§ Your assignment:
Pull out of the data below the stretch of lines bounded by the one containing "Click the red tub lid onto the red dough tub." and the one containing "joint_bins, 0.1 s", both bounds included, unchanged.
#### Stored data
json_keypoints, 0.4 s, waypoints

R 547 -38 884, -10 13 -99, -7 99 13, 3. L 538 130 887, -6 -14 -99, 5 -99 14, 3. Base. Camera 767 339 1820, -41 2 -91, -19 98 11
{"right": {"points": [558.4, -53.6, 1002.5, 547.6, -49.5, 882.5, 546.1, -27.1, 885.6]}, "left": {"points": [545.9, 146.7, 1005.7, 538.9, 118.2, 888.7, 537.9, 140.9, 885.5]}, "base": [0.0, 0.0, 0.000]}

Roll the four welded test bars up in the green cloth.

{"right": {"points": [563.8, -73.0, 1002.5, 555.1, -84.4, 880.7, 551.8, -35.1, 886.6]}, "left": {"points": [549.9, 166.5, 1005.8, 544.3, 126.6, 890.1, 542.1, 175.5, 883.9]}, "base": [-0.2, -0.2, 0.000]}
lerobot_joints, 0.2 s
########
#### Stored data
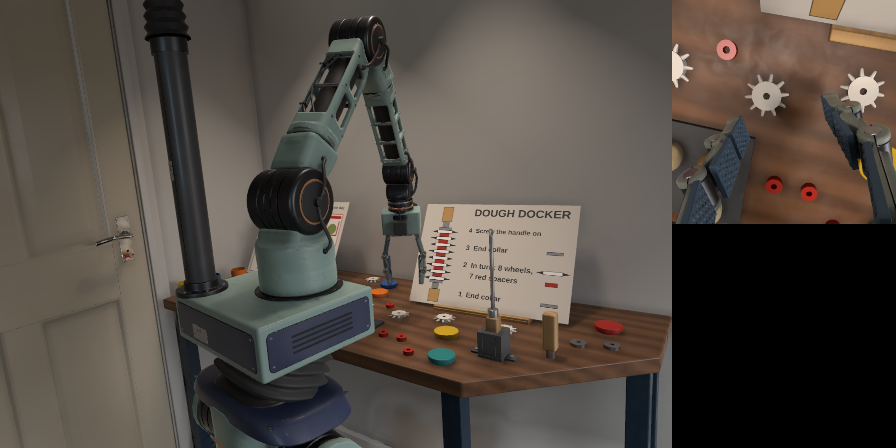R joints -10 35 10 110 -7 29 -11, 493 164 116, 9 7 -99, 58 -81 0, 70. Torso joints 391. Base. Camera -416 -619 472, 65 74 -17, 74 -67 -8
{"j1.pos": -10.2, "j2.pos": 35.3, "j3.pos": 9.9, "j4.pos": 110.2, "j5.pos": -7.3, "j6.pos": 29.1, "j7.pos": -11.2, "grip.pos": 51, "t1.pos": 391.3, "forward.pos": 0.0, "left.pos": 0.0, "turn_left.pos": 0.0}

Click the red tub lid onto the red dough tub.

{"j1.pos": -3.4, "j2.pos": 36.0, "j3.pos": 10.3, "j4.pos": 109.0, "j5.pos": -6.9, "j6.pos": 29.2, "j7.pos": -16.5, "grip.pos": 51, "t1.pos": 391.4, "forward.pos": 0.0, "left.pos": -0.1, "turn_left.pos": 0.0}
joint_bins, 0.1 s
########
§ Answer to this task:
Click the red tub lid onto the red dough tub.

{"j1.pos": -3.4, "j2.pos": 36.0, "j3.pos": 10.3, "j4.pos": 109.0, "j5.pos": -6.9, "j6.pos": 29.2, "j7.pos": -16.5, "grip.pos": 51, "t1.pos": 391.4, "forward.pos": 0.0, "left.pos": -0.1, "turn_left.pos": 0.0}
joint_bins, 0.1 s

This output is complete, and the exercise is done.